Старик назвался дедом Богданом. Дом его, старый и неухоженный, ничем особо не отличался от всякого иного бобыльского жила. Сор на полу, немытые миски и корчаги как попало распиханы по лавкам и полкам, на шестке – махотка со вчерашними недоеденными щами, на печи – протёртая до лысин овчина и ветхий тулуп: старость любит спать в тепле. Образа в красном углу простые, без окладов, до того закопчённые, что и ликов различить не можно.
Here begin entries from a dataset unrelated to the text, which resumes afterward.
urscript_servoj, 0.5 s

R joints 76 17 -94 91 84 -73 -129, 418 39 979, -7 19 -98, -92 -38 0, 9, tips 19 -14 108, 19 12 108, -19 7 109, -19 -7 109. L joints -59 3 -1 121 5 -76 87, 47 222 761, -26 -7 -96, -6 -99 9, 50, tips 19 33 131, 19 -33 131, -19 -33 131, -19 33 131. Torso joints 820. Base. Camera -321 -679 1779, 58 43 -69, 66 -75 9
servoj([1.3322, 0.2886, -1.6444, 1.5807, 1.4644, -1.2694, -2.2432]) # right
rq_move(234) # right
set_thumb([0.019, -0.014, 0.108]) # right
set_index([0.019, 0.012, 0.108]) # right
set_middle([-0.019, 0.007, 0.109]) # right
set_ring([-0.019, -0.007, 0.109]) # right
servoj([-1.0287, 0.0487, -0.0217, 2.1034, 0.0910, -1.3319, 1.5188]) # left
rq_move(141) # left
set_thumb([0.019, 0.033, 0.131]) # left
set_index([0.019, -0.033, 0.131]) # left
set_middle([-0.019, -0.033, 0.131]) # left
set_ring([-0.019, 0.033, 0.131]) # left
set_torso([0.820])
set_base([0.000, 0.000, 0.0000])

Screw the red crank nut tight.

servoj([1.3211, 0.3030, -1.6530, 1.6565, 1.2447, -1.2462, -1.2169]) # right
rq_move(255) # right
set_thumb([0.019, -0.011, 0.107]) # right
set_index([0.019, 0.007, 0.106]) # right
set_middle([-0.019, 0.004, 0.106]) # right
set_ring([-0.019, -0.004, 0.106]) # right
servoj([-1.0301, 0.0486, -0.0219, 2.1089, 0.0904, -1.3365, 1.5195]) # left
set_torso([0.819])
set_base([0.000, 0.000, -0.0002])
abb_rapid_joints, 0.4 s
И ничто не указует, какой человек обитается среди ветшалых стен. Так, старичок, небога. На него дунь, он и рассыплется. А на деле – божий угодник.
Семён торопливо схватился за работу, размышляя, отпустит его старик домой или оставит при себе. Да и просто прогневать отшельника страшно; осерчает, кинет обратно в Аравию на заклание Мусе, что тогда?
– Ишь ты какой шустрый, – сказал дед Богдан, – кружишь, как муха под потолком. Погоди, не мелькай, сейчас печку растоплю, будем щи хлебать.
Старик нагнулся к холодному челу печки, застучал кресалом. Семён кинулся за поленьями, сложенными под поветью.
На улице по-северному медленно темнело. Под вечер и впрямь стало свежо, но верблюжий бурнус, спасающий от немилосердной жары, берёг и от холода. Семён перекрестился, привычно повернувшись к востоку. Слава те, господи, кажется, добрый человек Аль-Биркер. Хоть бы отпустил с миром. Век бога молить буду.